Interview: Super Doppler

“Sand is really difficult to walk in, and it’s kind of aimless. Whenever you’re walking on the beach it’s like you’re waiting for your food to ready or something like that. It gets to a point where you slow down, you look at each other and say, ‘You just wanna walk back?’ If you’re at the beach, you should get in the water, and walk on the sidewalk,” laughs Super Doppler guitarist Harry Slater, who, with the rest of the Super Doppler outfit, was recently on the west coast touring to support their groovetastic new album Moonlight Anthems. “It was our first time on the west coast. The Mojave Desert was pretty strange for us,” he says with a laugh. “We went from the Midwest, to the plains, to the Rockies, and over to the desert. Every time we’d fall asleep and wake up, it looked like we were on a different planet.”

Born from high school jam sessions at co-founders and twin brothers Cole and Neal Friedman’s house, Super Doppler has come a long way from those days, and their new record is solid proof. Recorded in April 2016 and released this June, Moonlight Anthems follows the band’s first album, a self-titled effort made in 2015 when the group went by the name Major and the Monbacks. “Our first album was way overdue,” recalls Slater. “We basically just went into the studio, played a live show to no audience, and hit the record button. We’d tossed around lots of outlandish recording ideas we had, but accepted the fact that we weren’t going to be able to do them, and that we’d save the ideas for the next album, if we ever got around to it. It was always this mythical goal point for us,” he continues. “Not too long after we released the first album, we were ready to do it again, with a whole batch of new songs. We wanted it to flow from start to finish and not just be a collection of songs, meant to listen to in order, and we wanted an ample amount of time to experiment in the studio, throw mud at the wall to see what would stick,” he adds. “That’s exactly what we did.”

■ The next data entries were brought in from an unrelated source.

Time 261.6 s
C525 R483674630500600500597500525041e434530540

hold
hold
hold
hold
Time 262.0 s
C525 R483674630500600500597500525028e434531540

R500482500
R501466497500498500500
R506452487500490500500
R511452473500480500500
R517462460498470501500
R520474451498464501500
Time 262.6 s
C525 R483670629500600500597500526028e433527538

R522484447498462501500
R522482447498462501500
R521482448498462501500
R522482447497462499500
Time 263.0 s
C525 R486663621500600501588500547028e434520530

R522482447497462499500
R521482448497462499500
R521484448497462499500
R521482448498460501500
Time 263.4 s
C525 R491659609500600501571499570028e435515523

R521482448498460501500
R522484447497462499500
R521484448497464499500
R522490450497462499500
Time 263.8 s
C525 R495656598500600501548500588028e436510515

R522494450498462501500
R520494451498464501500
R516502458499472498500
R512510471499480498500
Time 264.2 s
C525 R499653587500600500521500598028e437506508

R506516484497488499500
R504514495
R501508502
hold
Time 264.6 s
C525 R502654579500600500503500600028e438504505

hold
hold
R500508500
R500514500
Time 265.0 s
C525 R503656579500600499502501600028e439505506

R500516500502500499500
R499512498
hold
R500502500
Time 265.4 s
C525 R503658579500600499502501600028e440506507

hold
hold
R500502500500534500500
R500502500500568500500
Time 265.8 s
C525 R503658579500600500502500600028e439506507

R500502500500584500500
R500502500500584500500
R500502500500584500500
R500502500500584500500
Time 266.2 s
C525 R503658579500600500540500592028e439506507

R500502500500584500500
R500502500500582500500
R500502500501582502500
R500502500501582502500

Moonlight Anthem is 12 songs of 70s-infused rollicking, classic rock-icana; even after a cursory listen, it’s obvious that Super Doppler, self-described suburban kids raised on a steady diet of The Beatles and The Beach Boys, had a blast in the studio. “All these 60s and 70s bands—they perfected the craft and we wanted to do what they did. Our music has a retro vibe to it. We’re not out to be cutting edge,” explains Slater. “We’re just playing what we know.”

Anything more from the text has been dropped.